You are viewing a plain text version of this content. The canonical link for it is here.
Posted to issues@spark.apache.org by "Dimitris Batis (Jira)" <ji...@apache.org> on 2021/03/10 11:22:00 UTC
[jira] [Created] (SPARK-34689) Spark Thrift Server: Memory leak for
SparkSession objects
Dimitris Batis created SPARK-34689:
--------------------------------------
Summary: Spark Thrift Server: Memory leak for SparkSession objects
Key: SPARK-34689
URL: https://issues.apache.org/jira/browse/SPARK-34689
Project: Spark
Issue Type: Bug
Components: Spark Core, SQL
Affects Versions: 3.1.1, 3.0.1
Environment:
Our settings are as follows. Please note that this was occuring even before we added the ExplicitGCInvokesConcurrent option (i.e. it happened even when a full GC was performed every 20 minutes).
spark-defaults.conf:
{code}
spark.master spark://...:7077,...:7077
spark.master.rest.enabled true
spark.eventLog.enabled false
spark.eventLog.dir file:///...
spark.driver.cores 1
spark.driver.maxResultSize 4g
spark.driver.memory 5g
spark.executor.memory 1g
spark.executor.logs.rolling.maxRetainedFiles 2
spark.executor.logs.rolling.strategy size
spark.executor.logs.rolling.maxSize 1G
spark.local.dir ...
spark.sql.ui.retainedExecutions=10
spark.ui.retainedDeadExecutors=10
spark.worker.ui.retainedExecutors=10
spark.worker.ui.retainedDrivers=10
spark.ui.retainedJobs=30
spark.ui.retainedStages=100
spark.ui.retainedTasks=500
spark.appStateStore.asyncTracking.enable=false
spark.sql.shuffle.partitions=200
spark.default.parallelism=200
spark.task.reaper.enabled=true
spark.task.reaper.threadDump=false
spark.memory.offHeap.enabled=true
spark.memory.offHeap.size=4g
{code}
spark-env.sh:
{code}
HADOOP_CONF_DIR="/.../hadoop/etc/hadoop"
SPARK_WORKER_CORES=28
SPARK_WORKER_MEMORY=54g
SPARK_WORKER_OPTS="-Dspark.worker.cleanup.enabled=true -Dspark.worker.cleanup.appDataTtl=172800 -XX:+UseG1GC -XX:MaxGCPauseMillis=200 -XX:InitiatingHeapOccupancyPercent=40 "
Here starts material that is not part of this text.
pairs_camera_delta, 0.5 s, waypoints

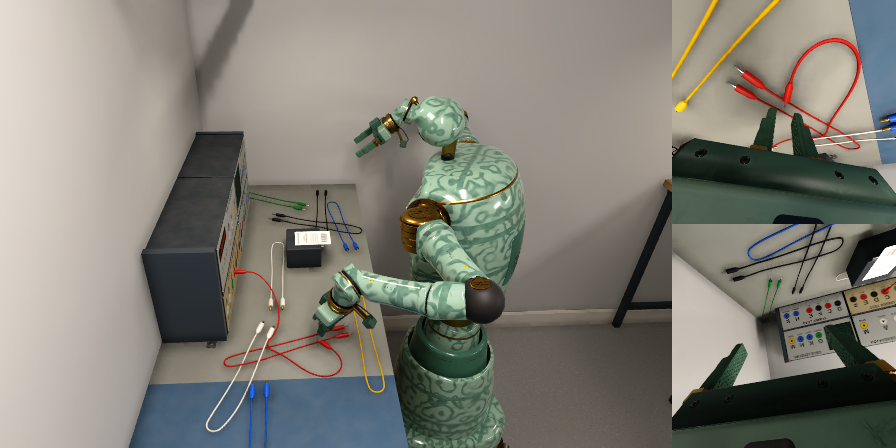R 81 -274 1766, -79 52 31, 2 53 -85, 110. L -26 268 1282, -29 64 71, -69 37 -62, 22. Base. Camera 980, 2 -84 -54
SPARK_DAEMON_JAVA_OPTS="-Dlog4j.configuration=file:///.../log4j.properties -Dspark.deploy.recoveryMode=ZOOKEEPER -Dspark.deploy.zookeeper.dir="..." -Dspark.deploy.zookeeper.url=...:2181,...:2181,...:2181 -XX:+UseG1GC -XX:MaxGCPauseMillis=200 -XX:InitiatingHeapOccupancyPercent=40"
{code}
start-thriftserver.sh:
{code}
export SPARK_DAEMON_MEMORY=16g
exec "${SPARK_HOME}"/sbin/spark-daemon.sh submit $CLASS 1 \
--conf "spark.sql.extensions=io.delta.sql.DeltaSparkSessionExtension" \
--conf "spark.ui.retainedJobs=30" \
--conf "spark.ui.retainedStages=100" \
--conf "spark.ui.retainedTasks=500" \
--conf "spark.sql.ui.retainedExecutions=10" \
--conf "spark.appStateStore.asyncTracking.enable=false" \
--conf "spark.cleaner.periodicGC.interval=20min" \
--conf "spark.sql.autoBroadcastJoinThreshold=-1" \
--conf "spark.executor.extraJavaOptions=-verbose:gc -XX:+PrintGCDetails -XX:+PrintGCTimeStamps -XX:+PrintGCDateStamps -XX:+UseG1GC -XX:MaxGCPauseMillis=200" \
--conf "spark.driver.extraJavaOptions=-verbose:gc -XX:+PrintGCDetails -XX:+PrintGCTimeStamps -XX:+PrintGCDateStamps -Xloggc:/.../thrift_driver_gc.log -XX:+UseGCLogFileRotation -XX:NumberOfGCLogFiles=7 -XX:GCLogFileSize=35M -XX:+UseG1GC -XX:MaxGCPauseMillis=200 -Dcom.sun.management.jmxremote -Dcom.sun.management.jmxremote.authenticate=false -Dcom.sun.management.jmxremote.ssl=false -Dcom.sun.management.jmxremote.port=11990 -XX:+ExplicitGCInvokesConcurrent" \
--conf "spark.metrics.namespace=..." --name "..." --packages io.delta:delta-core_2.12:0.7.0 --hiveconf spark.ui.port=4038 --hiveconf spark.cores.max=22 --hiveconf spark.executor.cores=3 --hiveconf spark.executor.memory=6144M --hiveconf spark.scheduler.mode=FAIR --hiveconf spark.scheduler.allocation.file=.../conf/thrift-scheduler.xml \
--conf spark.sql.thriftServer.incrementalCollect=true "$@"
{code}
Reporter: Dimitris Batis
When running the Spark Thrift Server (3.0.1), we have noticed that each new JDBC connection creates a new SparkSession object. This object (and anything being referenced by it), however, remains in memory indefinitely even though the JDBC connection is closed, and full GCs do not remove it. After about 18 hours of heavy use, we get more than 46.000 such objects.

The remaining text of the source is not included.